Je suis loin d'être le seul dans ce cas et les enseignants sont en première ligne. Force est de constater à la lecture des différents guides émis pour les conduites à tenir en période de confinement que cela ne va pas être simple et que la moindre action, le moindre geste devient vite un casse-tête.

Avant tout va se poser la question de la responsabilité.

Si un enfant ou plusieurs enfants sont infectés bien que nous ayons pris toutes les mesures de prévention possibles, que va-t-il se passer ? Certes des dispositions visent à atténuer quelque peu ce risque, hormis entre autres en cas de mise en danger d'autrui, de négligence ou d'imprudence, mais cela reste à l'appréciation du juge.

En temps normal, il est déjà difficile voire impossible de gérer un groupe d'enfants avec un taux de réussite de 100% alors je doute que la peur du virus annihile complètement des gestes familiers, habituels. Même nous, adultes, sommes susceptibles de faire nombre d'erreurs tout simplement machinalement. Sera ensuite jugé ce qui relève de la néglicence ou de l'imprudence, voire souvent de "la faute à pas de chance", mais je doute que ce dernier concept ait une quelconque possibilité d'existence en matière de justice. On se souvient tristement de "l'affaire de la frite de 2008" où une cliente a attaqué un fast-food pour avoir glissé sur une frite. Certes, l'établissement a depuis été reconnu non coupable mais je doute que qui ce soit actuellement ait envie de se retrouver au coeur d'un procès pour mise en danger de la vie d'autrui, quand bien même toutes les précautions auraient été prises...
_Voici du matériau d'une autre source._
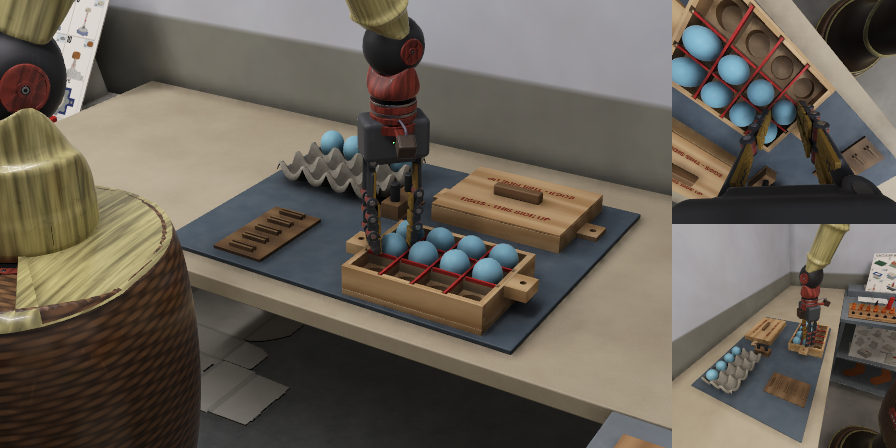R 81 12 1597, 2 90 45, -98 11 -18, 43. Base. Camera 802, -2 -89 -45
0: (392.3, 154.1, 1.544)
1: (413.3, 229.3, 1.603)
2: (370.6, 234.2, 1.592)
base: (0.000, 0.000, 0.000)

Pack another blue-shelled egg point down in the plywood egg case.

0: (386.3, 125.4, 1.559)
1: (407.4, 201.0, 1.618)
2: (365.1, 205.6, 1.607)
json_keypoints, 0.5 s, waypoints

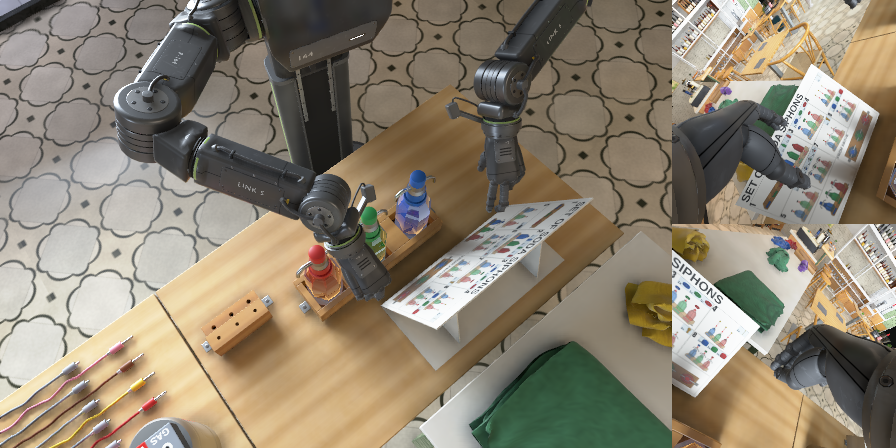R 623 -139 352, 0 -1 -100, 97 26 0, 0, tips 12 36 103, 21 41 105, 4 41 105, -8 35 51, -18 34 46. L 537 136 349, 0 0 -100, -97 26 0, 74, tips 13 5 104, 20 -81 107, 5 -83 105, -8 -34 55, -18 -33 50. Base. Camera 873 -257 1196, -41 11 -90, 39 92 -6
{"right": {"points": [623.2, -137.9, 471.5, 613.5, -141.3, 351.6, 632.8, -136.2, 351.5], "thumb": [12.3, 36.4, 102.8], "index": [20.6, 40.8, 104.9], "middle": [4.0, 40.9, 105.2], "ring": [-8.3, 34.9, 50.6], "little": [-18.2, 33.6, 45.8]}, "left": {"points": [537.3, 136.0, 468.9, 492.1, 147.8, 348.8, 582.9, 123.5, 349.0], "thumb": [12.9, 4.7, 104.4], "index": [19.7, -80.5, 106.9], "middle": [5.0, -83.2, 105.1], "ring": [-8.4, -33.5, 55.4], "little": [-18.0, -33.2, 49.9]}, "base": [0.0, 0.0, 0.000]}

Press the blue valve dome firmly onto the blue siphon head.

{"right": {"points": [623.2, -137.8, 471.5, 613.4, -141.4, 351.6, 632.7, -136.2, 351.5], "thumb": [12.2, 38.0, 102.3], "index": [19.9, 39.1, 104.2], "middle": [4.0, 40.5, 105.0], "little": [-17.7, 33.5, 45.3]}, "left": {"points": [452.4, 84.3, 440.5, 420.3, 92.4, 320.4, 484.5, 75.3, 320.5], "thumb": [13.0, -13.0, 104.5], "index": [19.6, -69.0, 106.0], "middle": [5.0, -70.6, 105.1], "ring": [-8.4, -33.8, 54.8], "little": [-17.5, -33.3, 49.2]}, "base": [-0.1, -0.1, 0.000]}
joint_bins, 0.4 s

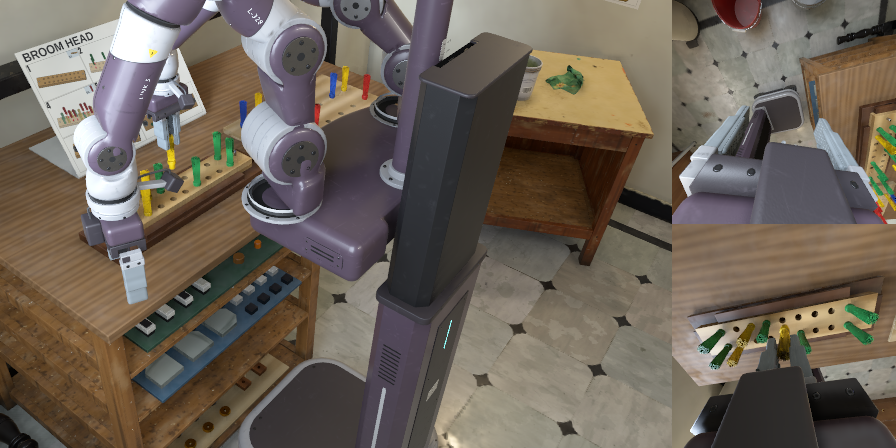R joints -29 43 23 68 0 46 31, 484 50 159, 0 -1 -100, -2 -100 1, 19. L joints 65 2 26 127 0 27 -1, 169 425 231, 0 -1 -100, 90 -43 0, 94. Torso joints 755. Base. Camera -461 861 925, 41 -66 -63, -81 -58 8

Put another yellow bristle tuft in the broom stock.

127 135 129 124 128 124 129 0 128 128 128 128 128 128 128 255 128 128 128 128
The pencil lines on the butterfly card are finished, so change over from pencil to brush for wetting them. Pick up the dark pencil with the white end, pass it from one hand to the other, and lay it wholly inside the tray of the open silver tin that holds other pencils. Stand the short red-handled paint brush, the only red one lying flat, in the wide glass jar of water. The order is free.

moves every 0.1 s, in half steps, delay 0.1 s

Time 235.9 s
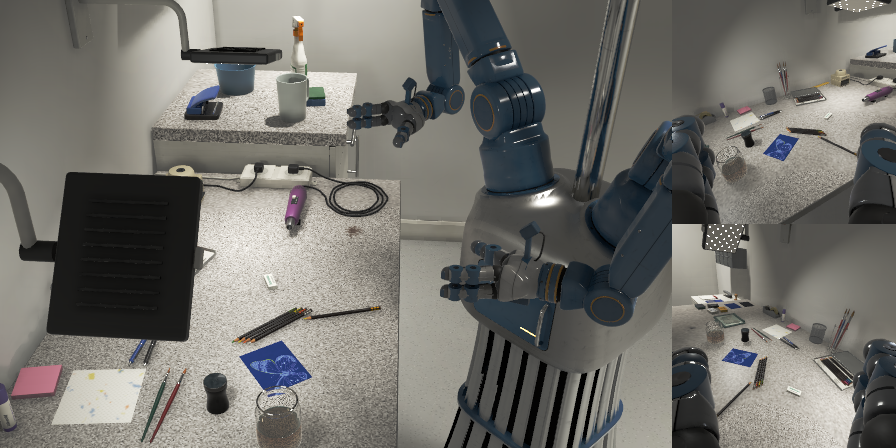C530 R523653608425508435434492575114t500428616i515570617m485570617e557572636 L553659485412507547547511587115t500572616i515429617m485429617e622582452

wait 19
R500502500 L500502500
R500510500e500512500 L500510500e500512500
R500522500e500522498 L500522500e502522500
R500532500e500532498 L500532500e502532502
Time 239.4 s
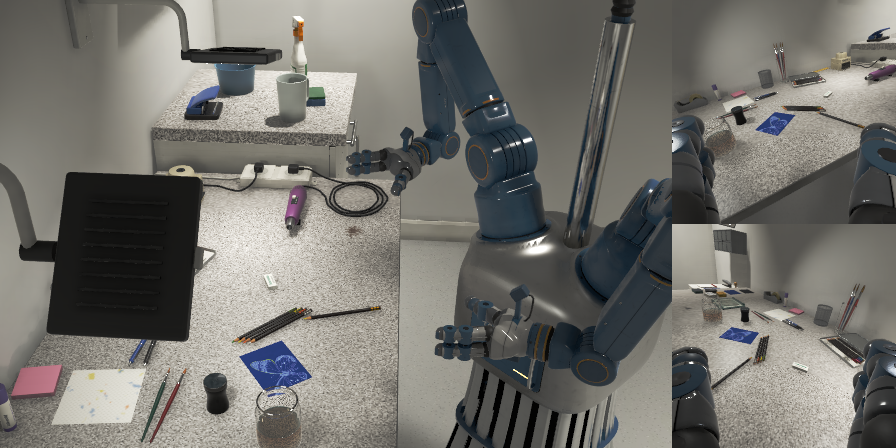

Bref, la simple lecture du dispositif à mettre en place pour les récréations à l'école m'a fait penser à un de ces algorithmes que l'on pond après des heures de réflexion en se disant que l'on tient la "solution" avant de se replonger dedans et de laisser tomber. Nul doute qu'il est carré, pensé mais qu'il ne se confronte pas à la variable principale constituée par les enfants. Je ne prétends donc pas pour ma part apporter de solutions miracles mais donner quelques pistes dans un univers où le risque aura faibli et en tablant sur le fait que les enfants (et les adultes) sauront le respecter. Ils en sont capables mais tout comme nous ils sont faillibles.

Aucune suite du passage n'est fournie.